SPIROCHETES are among the most common bacteria found in subgingival plaque associated with periodontal diseases, but many species that have been observed directly have not been isolated, cultivated, or characterized.1 Patients with acute necrotizing ulcerative gingivitis2 or chronic adult periodontitis3 4 5 have higher levels of serum antibodies to treponemes cultivable from dental plaque than do persons with healthy periodontal tissues, and it is possible that noncultivable spirochetes also stimulate antibodies in patients with these periodontal diseases.

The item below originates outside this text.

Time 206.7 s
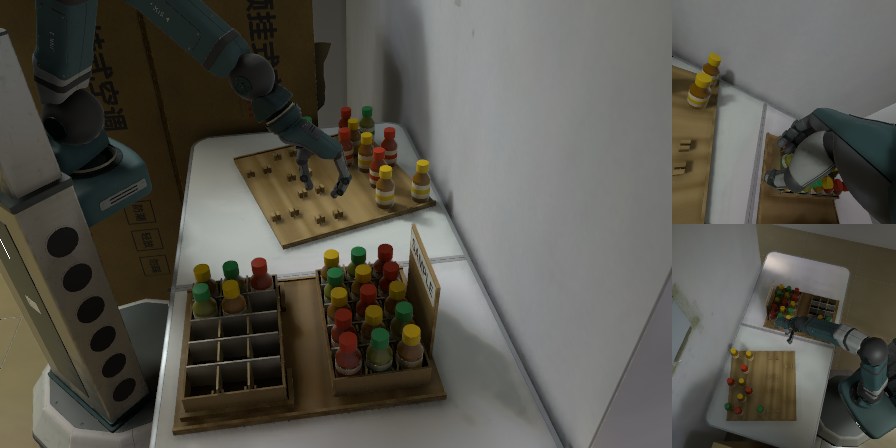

Perhaps the best known group of noncultivable spirochetes are the pathogens associated with the treponematoses: Treponema pallidum subspecies pallidum (venereal syphilis), T. pallidum subspecies pertenue (yaws), T. pallidum subspecies endemicum (endemic syphilis), and T. carateum (pinta). The subspecies of T. pallidum share unique, pathogen-restricted antigens6 7 8 against which monoclonal antibodies have been developed.9 , 10 The purpose of this study was to determine whether spirochetes in dental plaque associated with ulcerative gingivitis or chronic periodontitis share pathogen-restricted antigens with pathogenic treponemes.

Methods

Subjects

Ulcerative gingivitis and periodontitis were diagnosed according to established clinical criteria.11 , 12 All subjects were in good health except for having gingivitis or periodontitis. All subjects in the study reported no history of any spirochetal disease. None had clinical evidence of syphilis, and no subject was considered to be at high risk for syphilis.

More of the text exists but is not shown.